Коньяк «Ширван» (сборник), стр. 1

Александр Архангельский

Коньяк «Ширван»

Книга прозы

© Александр Архангельский, наследники, 2016

© Валерий Калныньш, оформление, 2016

© «Время», 2016

От автора

Чем занимается литература? Правильно, отношениями между людьми. Отношениями человека с Богом. С природой. А еще она – про отношения человека с историей.
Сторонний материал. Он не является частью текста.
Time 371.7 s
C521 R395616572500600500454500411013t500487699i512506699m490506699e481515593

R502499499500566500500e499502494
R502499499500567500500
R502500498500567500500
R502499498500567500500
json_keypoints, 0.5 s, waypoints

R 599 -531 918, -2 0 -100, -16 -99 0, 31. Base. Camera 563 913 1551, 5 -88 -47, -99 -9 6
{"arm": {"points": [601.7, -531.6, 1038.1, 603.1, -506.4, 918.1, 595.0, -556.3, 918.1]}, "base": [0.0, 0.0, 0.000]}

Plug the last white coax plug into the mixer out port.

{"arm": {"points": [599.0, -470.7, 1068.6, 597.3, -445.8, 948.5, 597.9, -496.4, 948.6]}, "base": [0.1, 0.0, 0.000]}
Как можно рассказать об этих отношениях? Верно: всё придумав от начала до конца. Заварив густую стилистическую кашу, поместив живое время в некое условное пространство. Или же наоборот, сосредоточившись на том, что мы считаем документом. Минус вымысел плюс дневниковая запись, проза факта.

А можно попробовать и по-другому. Рассказать про отношения людей, взглянув на них сквозь историческую призму. Провести сюжетную прямую через символические точки. Как сделано в этой книжке: 1953, год смерти Сталина; 1962, год рождения автора (шутить подано); 1987, настоящее начало перестройки и одновременно ее конец. При этом написать не про политику, а про человеческую жизнь. Пройти по тонкой грани между полностью придуманным и реально пережитым, наложить стилистические швы внахлест, стилизовать придуманное под мемуар, а воспоминание выдать за вымысел; словом, смешать, но не взбалтывать.

И последнее, чтобы не мешаться под ногами у читателя. Тексты, вошедшие в книгу, написаны между 2005 и 2015 годами; подозреваю, тень от этого десятилетия тоже легла на ее страницы.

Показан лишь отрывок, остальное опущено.